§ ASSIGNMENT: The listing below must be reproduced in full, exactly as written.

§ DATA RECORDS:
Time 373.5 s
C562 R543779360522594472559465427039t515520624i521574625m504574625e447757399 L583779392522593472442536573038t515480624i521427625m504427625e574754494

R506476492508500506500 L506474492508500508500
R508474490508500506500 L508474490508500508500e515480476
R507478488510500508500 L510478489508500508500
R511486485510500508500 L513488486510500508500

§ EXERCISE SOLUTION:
Time 373.5 s
C562 R543779360522594472559465427039t515520624i521574625m504574625e447757399 L583779392522593472442536573038t515480624i521427625m504427625e574754494

R506476492508500506500 L506474492508500508500
R508474490508500506500 L508474490508500508500e515480476
R507478488510500508500 L510478489508500508500
R511486485510500508500 L513488486510500508500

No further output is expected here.